Created attachment 139369 [details] Another core dump An additional core dump that might help in sorting through this. Let me know if you need anything.
Updated from FC5 to FC6 - problem has been resolved.
Oops, I replied too soon. core dumps are still happening in FC6 - just didn't see anything until larger xfers I guess.

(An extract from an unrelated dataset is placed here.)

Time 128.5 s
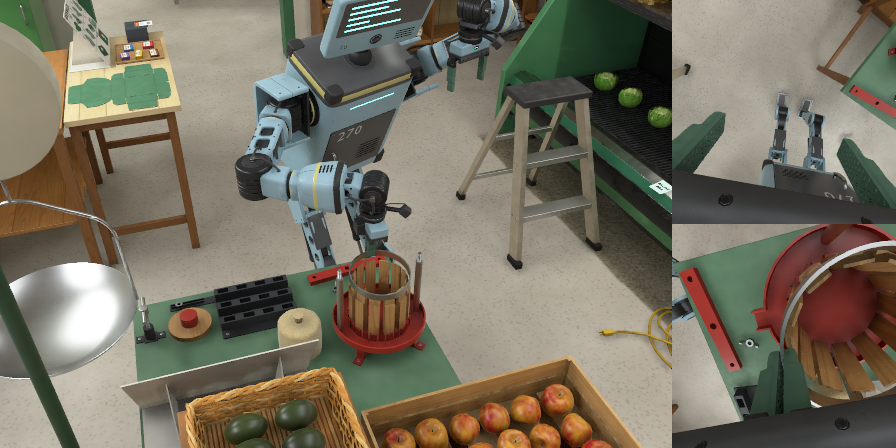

Fedora apologizes that these issues have not been resolved yet. We're sorry it's taken so long for your bug to be properly triaged and acted on. We appreciate the time you took to report this issue and want to make sure no important bugs slip through the cracks. If you're currently running a version of Fedora Core between 1 and 6, please note that Fedora no longer maintains these releases. We strongly encourage you to upgrade to a current Fedora release. In order to refocus our efforts as a project we are flagging all of the open bugs for releases which are no longer maintained and closing them. http://fedoraproject.org/wiki/LifeCycle/EOL If this bug is still open against Fedora Core 1 through 6, thirty days from now, it will be closed 'WONTFIX'. If you can reporduce this bug in the latest Fedora version, please change to the respective version. If you are unable to do this, please add a comment to this bug requesting the change. Thanks for your help, and we apologize again that we haven't handled these issues to this point. The process we are following is outlined here: http://fedoraproject.org/wiki/BugZappers/F9CleanUp We will be following the process here: http://fedoraproject.org/wiki/BugZappers/HouseKeeping to ensure this doesn't happen again. And if you'd like to join the bug triage team to help make things better, check out http://fedoraproject.org/wiki/BugZappers
This bug is open for a Fedora version that is no longer maintained and will not be fixed by Fedora. Therefore we are closing this bug. If you can reproduce this bug against a currently maintained version of Fedora please feel free to reopen thus bug against that version. Thank you for reporting this bug and we are sorry it could not be fixed.